Tested on Beta1. Details follow from bugtraq post: From: Charles Stevenson <csteven.COM> To: BUGTRAQ Subject: Glibc Local Root Exploit Hi all, This has been bouncing around on vuln-dev and the debian-devel lists. It effects glibc >= 2.1.9x and it would seem many if not all OSes using these versions of glibc. Ben Collins writes, "This wasn't supposed to happen, and the actual fix was a missing comma in the list of secure env vars that were supposed to be cleared when a program starts up suid/sgid (including RESOLV_HOST_CONF)." The exploit varies from system to system but in our devel version of Yellow Dog Linux I was able to print the /etc/shadow file as a normal user in the following manner: export RESOLV_HOST_CONF=/etc/shadow ssh whatever.host.com Other programs have the same effect depending on the defaults for the system. I have tested this on Red Hat 7.0, Yellow Dog Linux 2.0 (prerelease), and Debian Woody. Others have reported similar results on slackware and even "home brew[ed]" GNU/Linux.

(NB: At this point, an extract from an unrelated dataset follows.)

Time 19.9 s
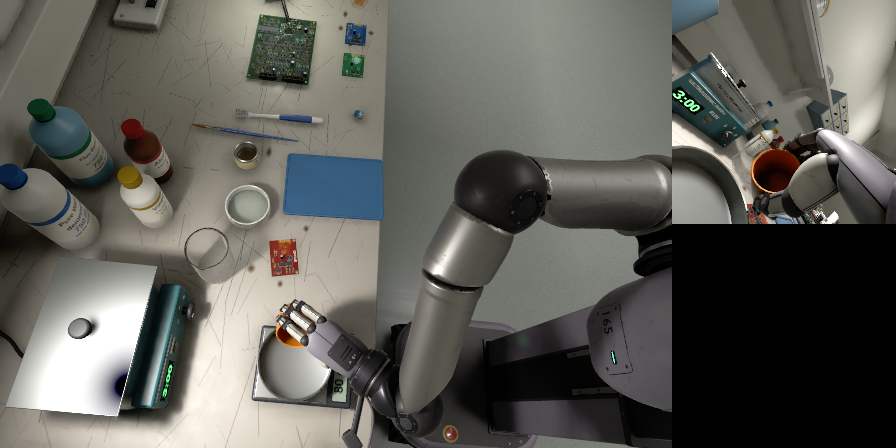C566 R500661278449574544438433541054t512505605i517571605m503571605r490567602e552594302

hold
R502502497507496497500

It is not remote root exploit, I'm not sure it is even local root exploit if md5 passwords are used, it just means you can read any file on the filesystem you want (and some other bug means you can overwrite any file you want with garbage you don't control). The fixed rpms are ready, QA will be testing them today, hopefully they will go out today.
This defect is considered MUST-FIX for Florence Gold release
Fixed in glibc-2.2-12.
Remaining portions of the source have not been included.